More Tommy McCray touches: The Henry’s hot rod steering wheel is mounted on backwards. His best friend, a machinist who built the headers for it, said that he could cut the steering column down and put the wheel on the right way. Dad Tommy had a ready fix. He said to hell with it, I’ll put it on upside down just to make it clear my chest.

Then there are the headers, which exit out of the heads into a collector that go through a hole in the front fenders above the front tire. “I’ve never seen another like them. Dad used to screw with his opponent on the starting line. He’d clear the engine out and the exhaust would blow right in their ears when they were trying to concentrate on cutting a good light,” Tim McCray said.

And the Henry J tradition will continue in the McCray family.
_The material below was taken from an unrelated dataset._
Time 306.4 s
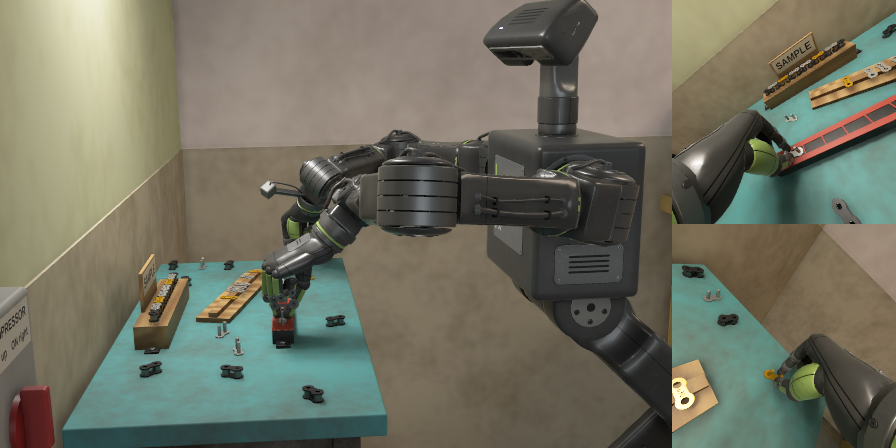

Tim has two more Js at home that he’ll make into one true drag car, “a gasser like the old days but with something off the wall engine-wise, like say a Buick, Olds, Pontiac or Cadillac. I’ll make some serious horsepower, set the engine way back with a straight axle and skinnies on the front and a Moon tank in the grille. I want something I can take to the track and thrash on and if I tear it up, it won’t hurt my feelings. But it would break my heart if I were to crash his Henry J.”